Getty Realty Corp is a Real Estate Investment REIT
People ask me what type of investor I am. I am primarily a dividend-growth oriented investor. That means most of the investments are stocks and ETFs where the dividend is likely to increase. This is not wishful thinking. It is based on analysis and historical evidence. It usually is not surprising when one of our companies, or one of our ETFs has a dividend increase. This helps us increase our giving and stay ahead of inflation.
Seeking Alpha Information
GTY has all of the attributes I look for in an investment. The QUANT rating is solid, the yield is reasonable, the dividend is growing, the FFO is good, and the REIT has sufficient internal diversification. It also has a broad base of businesses, including Aloha Petroleum, Jiffy Lube, bp, Valvoline, 7Eleven, and ZIPS Car Wash. Although GTY is not in every state, it has decent geographic diversification.
Maps and Portfolio Stuff
The images below are from the Getty Realty web site. I moved things around to make the information a bit easier to digest. When you buy a REIT, look for different kinds of diversification, but with some specialization and focus.

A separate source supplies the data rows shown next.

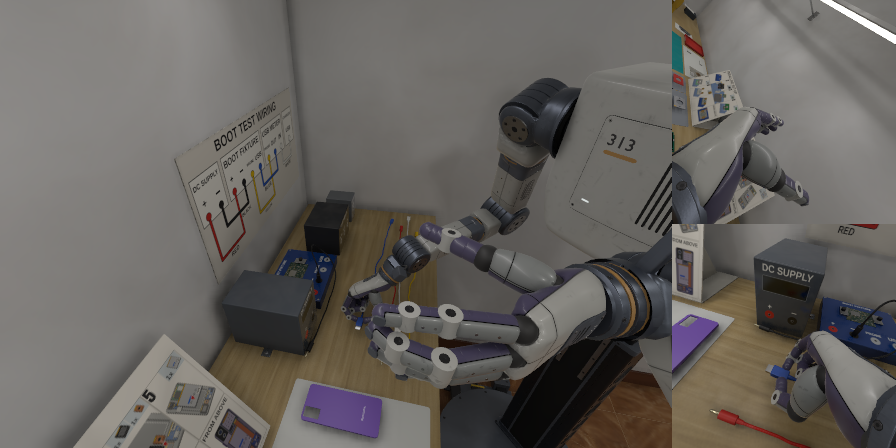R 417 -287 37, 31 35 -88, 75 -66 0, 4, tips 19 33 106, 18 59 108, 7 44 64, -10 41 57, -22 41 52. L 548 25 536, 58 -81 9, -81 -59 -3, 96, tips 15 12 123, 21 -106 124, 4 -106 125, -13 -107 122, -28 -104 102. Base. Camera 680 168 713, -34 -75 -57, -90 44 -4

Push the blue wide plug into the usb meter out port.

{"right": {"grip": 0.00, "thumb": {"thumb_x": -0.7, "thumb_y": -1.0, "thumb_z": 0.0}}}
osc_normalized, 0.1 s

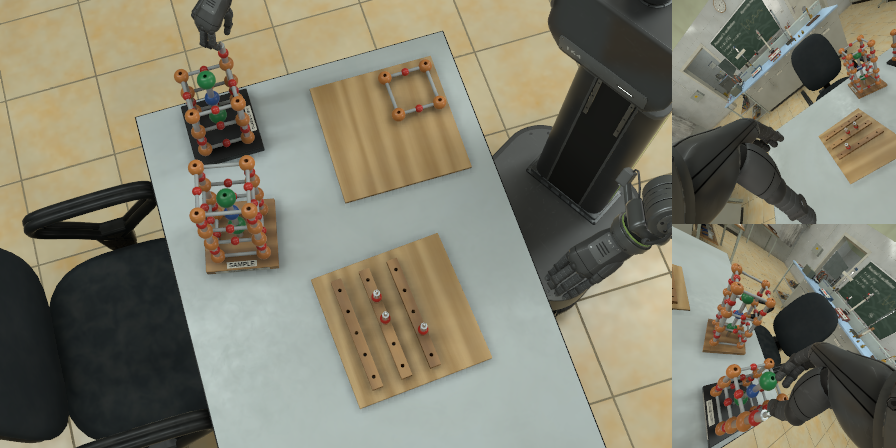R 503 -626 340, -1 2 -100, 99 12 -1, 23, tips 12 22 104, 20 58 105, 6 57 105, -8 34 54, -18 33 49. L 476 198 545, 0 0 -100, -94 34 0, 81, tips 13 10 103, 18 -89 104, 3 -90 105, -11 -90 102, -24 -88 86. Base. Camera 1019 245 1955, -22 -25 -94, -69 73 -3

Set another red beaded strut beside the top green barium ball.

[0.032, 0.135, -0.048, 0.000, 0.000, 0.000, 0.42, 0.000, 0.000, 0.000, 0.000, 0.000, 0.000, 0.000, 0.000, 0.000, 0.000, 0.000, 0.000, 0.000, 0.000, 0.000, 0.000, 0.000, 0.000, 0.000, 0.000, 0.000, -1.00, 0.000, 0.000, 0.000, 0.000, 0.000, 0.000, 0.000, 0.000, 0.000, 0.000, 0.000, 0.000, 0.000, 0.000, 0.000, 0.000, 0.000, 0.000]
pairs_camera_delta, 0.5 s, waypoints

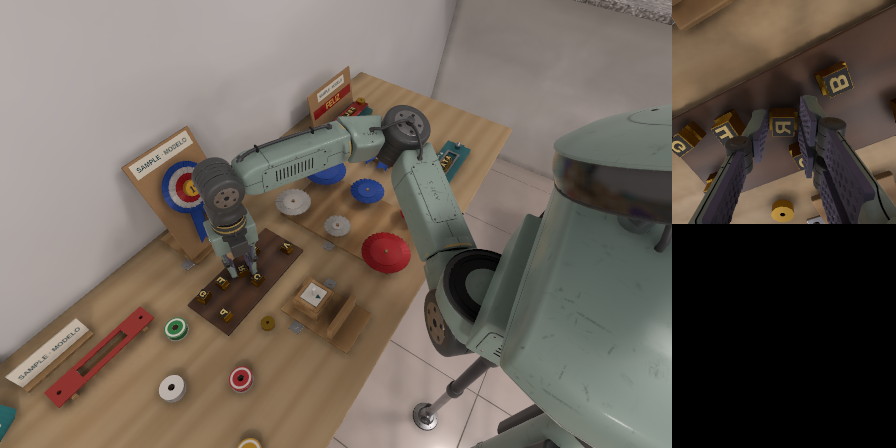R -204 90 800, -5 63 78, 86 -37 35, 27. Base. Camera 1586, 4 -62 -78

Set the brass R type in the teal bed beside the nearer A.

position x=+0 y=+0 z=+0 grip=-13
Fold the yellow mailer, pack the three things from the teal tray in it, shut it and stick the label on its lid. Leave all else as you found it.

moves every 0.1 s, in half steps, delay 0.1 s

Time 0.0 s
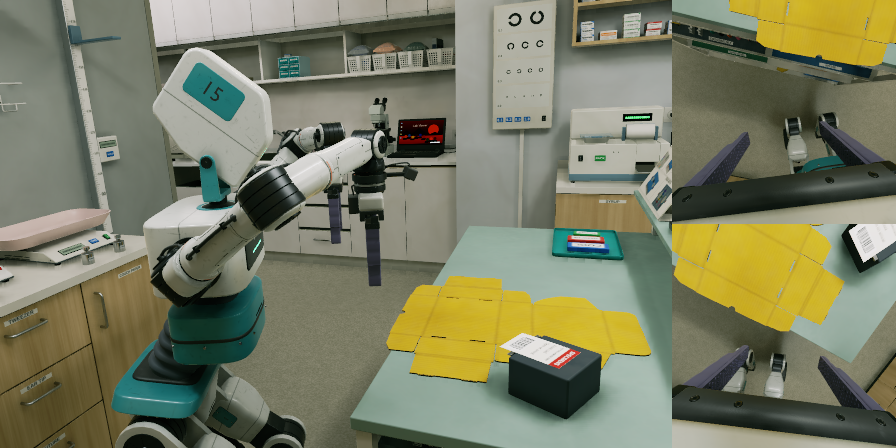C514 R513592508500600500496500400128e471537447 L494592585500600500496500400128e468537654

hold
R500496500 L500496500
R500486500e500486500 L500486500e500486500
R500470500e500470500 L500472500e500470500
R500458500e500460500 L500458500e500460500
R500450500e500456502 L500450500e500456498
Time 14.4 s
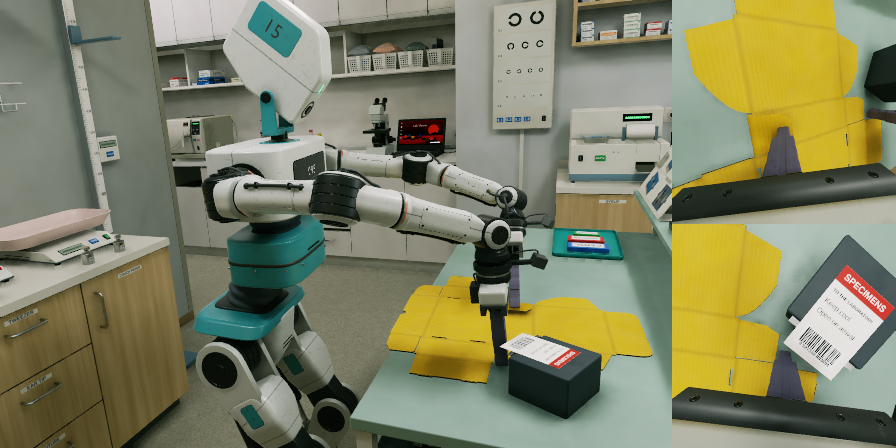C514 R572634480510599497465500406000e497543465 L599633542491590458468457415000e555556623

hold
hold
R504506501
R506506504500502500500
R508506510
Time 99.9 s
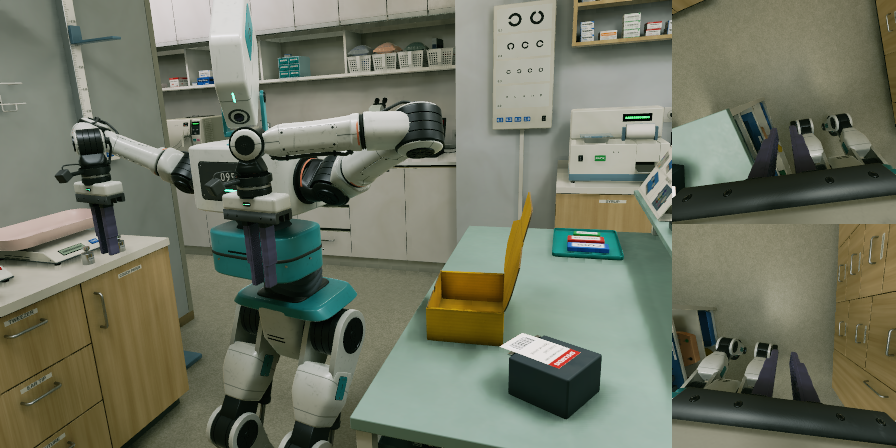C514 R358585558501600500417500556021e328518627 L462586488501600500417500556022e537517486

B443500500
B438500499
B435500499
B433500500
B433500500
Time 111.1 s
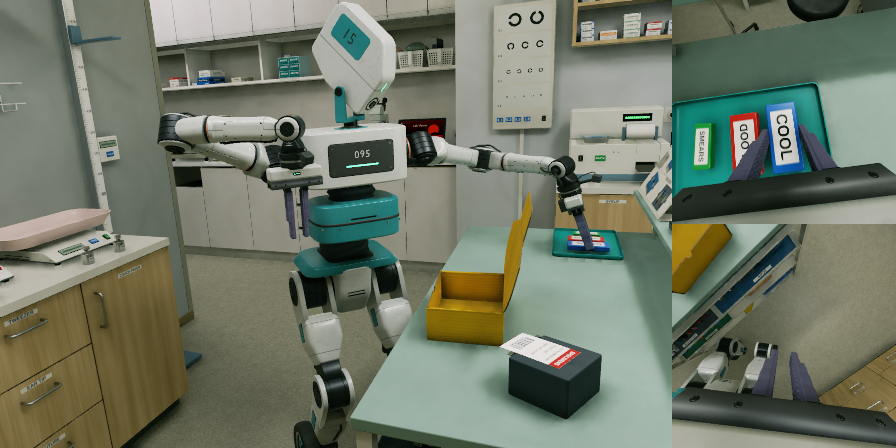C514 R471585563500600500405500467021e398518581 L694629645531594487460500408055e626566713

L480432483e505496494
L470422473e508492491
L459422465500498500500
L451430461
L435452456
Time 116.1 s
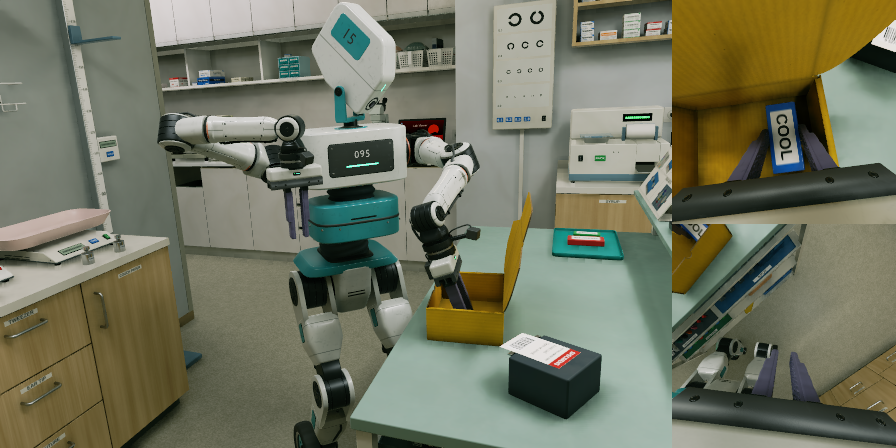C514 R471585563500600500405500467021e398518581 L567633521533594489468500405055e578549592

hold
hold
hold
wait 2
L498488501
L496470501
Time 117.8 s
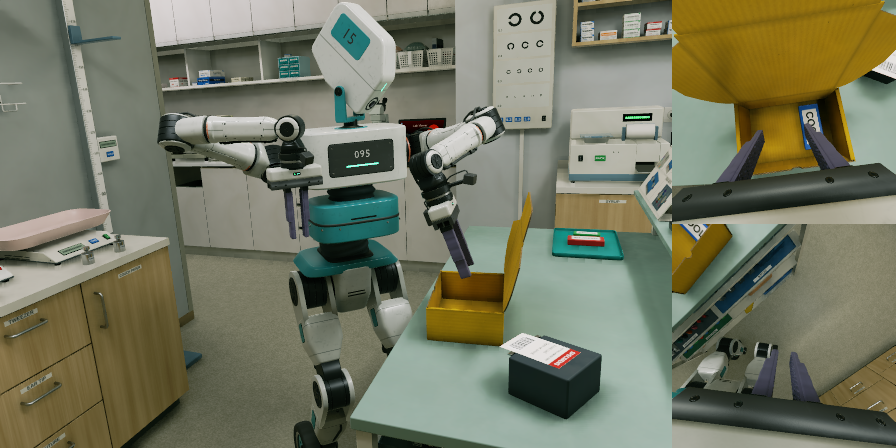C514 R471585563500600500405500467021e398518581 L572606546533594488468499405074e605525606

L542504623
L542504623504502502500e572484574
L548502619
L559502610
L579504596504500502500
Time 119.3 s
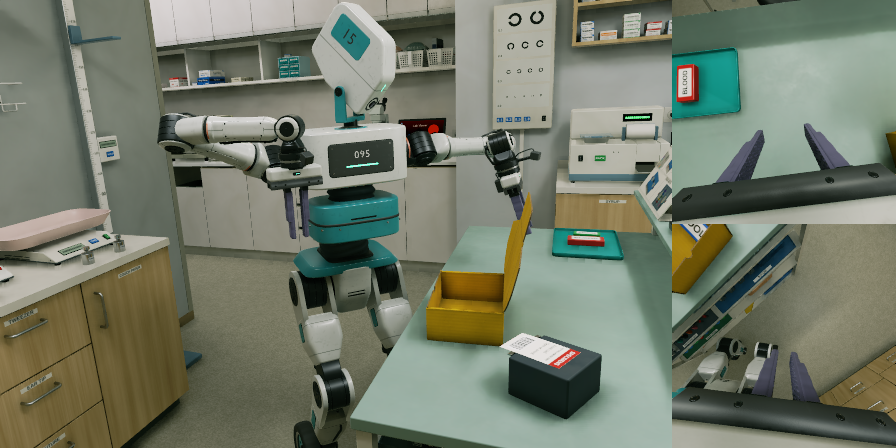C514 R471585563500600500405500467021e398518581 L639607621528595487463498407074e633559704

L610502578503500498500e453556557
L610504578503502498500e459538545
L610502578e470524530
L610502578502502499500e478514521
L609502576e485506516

Company Profile – Getty Realty Corp.
Getty Realty Corp. is the leading publicly traded real estate investment trust in the United States specializing in the ownership, leasing and financing of convenience store and gasoline station properties. As of September 30, 2020, the Company owned 896 properties and leased 58 properties from third-party landlords in 35 states across the United States and Washington, D.C.
Getty’s Portfolio LINK
Cindie and I own 1,375 shares of GTY as a long-term investment. I recently added shares when I saw the dividend had increased. My purchase price was $30 per share for the additional 175 shares.
NOTES: FFO is “Funds from Operations.”
REIT is pronounced “RATE.” I have been known to say “REET” and “RIGHT” but I looked it up and it looks like RATE is the right pronounciation. Always learning something new!